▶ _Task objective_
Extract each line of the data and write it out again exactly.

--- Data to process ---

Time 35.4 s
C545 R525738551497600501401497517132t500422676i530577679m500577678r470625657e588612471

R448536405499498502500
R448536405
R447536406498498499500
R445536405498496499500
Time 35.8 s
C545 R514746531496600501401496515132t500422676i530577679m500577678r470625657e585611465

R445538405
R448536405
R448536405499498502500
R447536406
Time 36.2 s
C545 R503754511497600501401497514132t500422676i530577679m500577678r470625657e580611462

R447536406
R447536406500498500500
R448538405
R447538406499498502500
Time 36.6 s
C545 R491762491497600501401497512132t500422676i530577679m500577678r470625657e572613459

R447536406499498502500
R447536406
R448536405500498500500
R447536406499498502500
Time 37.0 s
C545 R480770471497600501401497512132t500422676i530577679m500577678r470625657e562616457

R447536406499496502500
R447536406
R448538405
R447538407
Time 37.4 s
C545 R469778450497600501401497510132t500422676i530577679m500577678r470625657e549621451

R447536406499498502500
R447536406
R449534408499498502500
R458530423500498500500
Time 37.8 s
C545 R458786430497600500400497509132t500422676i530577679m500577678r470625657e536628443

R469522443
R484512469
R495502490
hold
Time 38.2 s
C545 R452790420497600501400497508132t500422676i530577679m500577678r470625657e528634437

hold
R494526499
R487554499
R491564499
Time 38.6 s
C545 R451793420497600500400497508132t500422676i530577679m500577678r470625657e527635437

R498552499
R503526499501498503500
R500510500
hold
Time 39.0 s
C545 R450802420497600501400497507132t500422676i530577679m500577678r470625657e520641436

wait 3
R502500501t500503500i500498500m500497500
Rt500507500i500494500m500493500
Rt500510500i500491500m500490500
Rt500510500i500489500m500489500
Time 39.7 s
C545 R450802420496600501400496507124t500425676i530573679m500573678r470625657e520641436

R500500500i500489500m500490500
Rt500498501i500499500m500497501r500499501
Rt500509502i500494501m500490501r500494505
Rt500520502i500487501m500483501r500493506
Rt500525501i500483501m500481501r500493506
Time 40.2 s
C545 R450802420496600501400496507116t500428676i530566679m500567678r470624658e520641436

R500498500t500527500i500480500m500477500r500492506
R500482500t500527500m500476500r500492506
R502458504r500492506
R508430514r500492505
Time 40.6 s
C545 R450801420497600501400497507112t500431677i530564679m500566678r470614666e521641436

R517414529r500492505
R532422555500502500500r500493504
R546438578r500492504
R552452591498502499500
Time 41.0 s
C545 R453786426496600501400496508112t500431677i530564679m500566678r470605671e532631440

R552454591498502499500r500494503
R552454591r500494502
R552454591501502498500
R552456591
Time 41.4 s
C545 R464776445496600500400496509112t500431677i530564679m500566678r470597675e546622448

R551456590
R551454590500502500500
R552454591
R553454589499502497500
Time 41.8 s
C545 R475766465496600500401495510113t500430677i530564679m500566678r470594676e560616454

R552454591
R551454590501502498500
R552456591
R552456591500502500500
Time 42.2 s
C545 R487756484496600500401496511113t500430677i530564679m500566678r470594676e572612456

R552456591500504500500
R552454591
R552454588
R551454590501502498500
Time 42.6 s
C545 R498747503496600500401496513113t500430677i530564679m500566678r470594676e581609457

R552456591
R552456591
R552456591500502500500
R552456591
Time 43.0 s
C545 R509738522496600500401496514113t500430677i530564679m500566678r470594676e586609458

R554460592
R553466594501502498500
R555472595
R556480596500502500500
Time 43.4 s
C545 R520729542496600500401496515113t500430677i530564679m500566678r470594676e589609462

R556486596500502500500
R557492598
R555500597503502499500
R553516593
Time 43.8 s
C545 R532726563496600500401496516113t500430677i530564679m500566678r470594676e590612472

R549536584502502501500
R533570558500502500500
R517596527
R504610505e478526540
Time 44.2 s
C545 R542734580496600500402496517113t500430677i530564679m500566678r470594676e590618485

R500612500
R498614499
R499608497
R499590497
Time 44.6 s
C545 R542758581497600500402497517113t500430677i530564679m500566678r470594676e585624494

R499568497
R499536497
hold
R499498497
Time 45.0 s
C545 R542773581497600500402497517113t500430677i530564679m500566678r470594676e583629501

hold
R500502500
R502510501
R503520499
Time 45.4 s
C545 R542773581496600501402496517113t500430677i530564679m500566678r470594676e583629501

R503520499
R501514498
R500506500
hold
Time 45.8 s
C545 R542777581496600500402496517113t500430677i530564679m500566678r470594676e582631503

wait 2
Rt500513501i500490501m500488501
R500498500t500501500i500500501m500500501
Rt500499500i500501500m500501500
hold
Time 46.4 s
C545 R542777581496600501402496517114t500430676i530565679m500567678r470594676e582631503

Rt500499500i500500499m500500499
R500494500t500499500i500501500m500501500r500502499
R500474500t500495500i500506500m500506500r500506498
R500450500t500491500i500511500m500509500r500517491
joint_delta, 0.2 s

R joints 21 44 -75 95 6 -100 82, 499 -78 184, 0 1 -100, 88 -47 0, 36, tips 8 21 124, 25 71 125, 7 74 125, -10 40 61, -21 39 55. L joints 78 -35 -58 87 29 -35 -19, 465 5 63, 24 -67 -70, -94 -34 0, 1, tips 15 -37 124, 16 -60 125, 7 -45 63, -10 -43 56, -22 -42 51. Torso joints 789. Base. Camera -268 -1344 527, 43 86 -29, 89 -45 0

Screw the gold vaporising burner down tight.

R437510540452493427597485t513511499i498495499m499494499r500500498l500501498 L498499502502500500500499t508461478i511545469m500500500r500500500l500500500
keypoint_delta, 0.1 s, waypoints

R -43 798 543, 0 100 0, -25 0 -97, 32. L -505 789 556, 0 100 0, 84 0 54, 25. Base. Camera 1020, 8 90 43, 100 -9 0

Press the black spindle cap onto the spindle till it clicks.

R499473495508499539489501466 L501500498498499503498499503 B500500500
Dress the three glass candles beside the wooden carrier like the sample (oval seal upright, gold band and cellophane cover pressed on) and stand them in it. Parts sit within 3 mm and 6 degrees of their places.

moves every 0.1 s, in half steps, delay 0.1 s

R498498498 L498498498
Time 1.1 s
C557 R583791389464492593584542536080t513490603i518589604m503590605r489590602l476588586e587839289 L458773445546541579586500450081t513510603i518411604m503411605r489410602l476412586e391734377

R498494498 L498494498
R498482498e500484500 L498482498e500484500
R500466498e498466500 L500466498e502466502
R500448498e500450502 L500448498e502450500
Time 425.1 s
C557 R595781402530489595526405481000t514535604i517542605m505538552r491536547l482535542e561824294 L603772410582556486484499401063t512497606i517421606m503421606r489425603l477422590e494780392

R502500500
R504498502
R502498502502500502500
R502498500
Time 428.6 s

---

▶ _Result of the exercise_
Time 35.4 s
C545 R525738551497600501401497517132t500422676i530577679m500577678r470625657e588612471

R448536405499498502500
R448536405
R447536406498498499500
R445536405498496499500
Time 35.8 s
C545 R514746531496600501401496515132t500422676i530577679m500577678r470625657e585611465

R445538405
R448536405
R448536405499498502500
R447536406
Time 36.2 s
C545 R503754511497600501401497514132t500422676i530577679m500577678r470625657e580611462

R447536406
R447536406500498500500
R448538405
R447538406499498502500
Time 36.6 s
C545 R491762491497600501401497512132t500422676i530577679m500577678r470625657e572613459

R447536406499498502500
R447536406
R448536405500498500500
R447536406499498502500
Time 37.0 s
C545 R480770471497600501401497512132t500422676i530577679m500577678r470625657e562616457

R447536406499496502500
R447536406
R448538405
R447538407
Time 37.4 s
C545 R469778450497600501401497510132t500422676i530577679m500577678r470625657e549621451

R447536406499498502500
R447536406
R449534408499498502500
R458530423500498500500
Time 37.8 s
C545 R458786430497600500400497509132t500422676i530577679m500577678r470625657e536628443

R469522443
R484512469
R495502490
hold
Time 38.2 s
C545 R452790420497600501400497508132t500422676i530577679m500577678r470625657e528634437

hold
R494526499
R487554499
R491564499
Time 38.6 s
C545 R451793420497600500400497508132t500422676i530577679m500577678r470625657e527635437

R498552499
R503526499501498503500
R500510500
hold
Time 39.0 s
C545 R450802420497600501400497507132t500422676i530577679m500577678r470625657e520641436

wait 3
R502500501t500503500i500498500m500497500
Rt500507500i500494500m500493500
Rt500510500i500491500m500490500
Rt500510500i500489500m500489500
Time 39.7 s
C545 R450802420496600501400496507124t500425676i530573679m500573678r470625657e520641436

R500500500i500489500m500490500
Rt500498501i500499500m500497501r500499501
Rt500509502i500494501m500490501r500494505
Rt500520502i500487501m500483501r500493506
Rt500525501i500483501m500481501r500493506
Time 40.2 s
C545 R450802420496600501400496507116t500428676i530566679m500567678r470624658e520641436

R500498500t500527500i500480500m500477500r500492506
R500482500t500527500m500476500r500492506
R502458504r500492506
R508430514r500492505
Time 40.6 s
C545 R450801420497600501400497507112t500431677i530564679m500566678r470614666e521641436

R517414529r500492505
R532422555500502500500r500493504
R546438578r500492504
R552452591498502499500
Time 41.0 s
C545 R453786426496600501400496508112t500431677i530564679m500566678r470605671e532631440

R552454591498502499500r500494503
R552454591r500494502
R552454591501502498500
R552456591
Time 41.4 s
C545 R464776445496600500400496509112t500431677i530564679m500566678r470597675e546622448

R551456590
R551454590500502500500
R552454591
R553454589499502497500
Time 41.8 s
C545 R475766465496600500401495510113t500430677i530564679m500566678r470594676e560616454

R552454591
R551454590501502498500
R552456591
R552456591500502500500
Time 42.2 s
C545 R487756484496600500401496511113t500430677i530564679m500566678r470594676e572612456

R552456591500504500500
R552454591
R552454588
R551454590501502498500
Time 42.6 s
C545 R498747503496600500401496513113t500430677i530564679m500566678r470594676e581609457

R552456591
R552456591
R552456591500502500500
R552456591
Time 43.0 s
C545 R509738522496600500401496514113t500430677i530564679m500566678r470594676e586609458

R554460592
R553466594501502498500
R555472595
R556480596500502500500
Time 43.4 s
C545 R520729542496600500401496515113t500430677i530564679m500566678r470594676e589609462

R556486596500502500500
R557492598
R555500597503502499500
R553516593
Time 43.8 s
C545 R532726563496600500401496516113t500430677i530564679m500566678r470594676e590612472

R549536584502502501500
R533570558500502500500
R517596527
R504610505e478526540
Time 44.2 s
C545 R542734580496600500402496517113t500430677i530564679m500566678r470594676e590618485

R500612500
R498614499
R499608497
R499590497
Time 44.6 s
C545 R542758581497600500402497517113t500430677i530564679m500566678r470594676e585624494

R499568497
R499536497
hold
R499498497
Time 45.0 s
C545 R542773581497600500402497517113t500430677i530564679m500566678r470594676e583629501

hold
R500502500
R502510501
R503520499
Time 45.4 s
C545 R542773581496600501402496517113t500430677i530564679m500566678r470594676e583629501

R503520499
R501514498
R500506500
hold
Time 45.8 s
C545 R542777581496600500402496517113t500430677i530564679m500566678r470594676e582631503

wait 2
Rt500513501i500490501m500488501
R500498500t500501500i500500501m500500501
Rt500499500i500501500m500501500
hold
Time 46.4 s
C545 R542777581496600501402496517114t500430676i530565679m500567678r470594676e582631503

Rt500499500i500500499m500500499
R500494500t500499500i500501500m500501500r500502499
R500474500t500495500i500506500m500506500r500506498
R500450500t500491500i500511500m500509500r500517491
joint_delta, 0.2 s

R joints 21 44 -75 95 6 -100 82, 499 -78 184, 0 1 -100, 88 -47 0, 36, tips 8 21 124, 25 71 125, 7 74 125, -10 40 61, -21 39 55. L joints 78 -35 -58 87 29 -35 -19, 465 5 63, 24 -67 -70, -94 -34 0, 1, tips 15 -37 124, 16 -60 125, 7 -45 63, -10 -43 56, -22 -42 51. Torso joints 789. Base. Camera -268 -1344 527, 43 86 -29, 89 -45 0

Screw the gold vaporising burner down tight.

R437510540452493427597485t513511499i498495499m499494499r500500498l500501498 L498499502502500500500499t508461478i511545469m500500500r500500500l500500500
keypoint_delta, 0.1 s, waypoints

R -43 798 543, 0 100 0, -25 0 -97, 32. L -505 789 556, 0 100 0, 84 0 54, 25. Base. Camera 1020, 8 90 43, 100 -9 0

Press the black spindle cap onto the spindle till it clicks.

R499473495508499539489501466 L501500498498499503498499503 B500500500
Dress the three glass candles beside the wooden carrier like the sample (oval seal upright, gold band and cellophane cover pressed on) and stand them in it. Parts sit within 3 mm and 6 degrees of their places.

moves every 0.1 s, in half steps, delay 0.1 s

R498498498 L498498498
Time 1.1 s
C557 R583791389464492593584542536080t513490603i518589604m503590605r489590602l476588586e587839289 L458773445546541579586500450081t513510603i518411604m503411605r489410602l476412586e391734377

R498494498 L498494498
R498482498e500484500 L498482498e500484500
R500466498e498466500 L500466498e502466502
R500448498e500450502 L500448498e502450500
Time 425.1 s
C557 R595781402530489595526405481000t514535604i517542605m505538552r491536547l482535542e561824294 L603772410582556486484499401063t512497606i517421606m503421606r489425603l477422590e494780392

R502500500
R504498502
R502498502502500502500
R502498500
Time 428.6 s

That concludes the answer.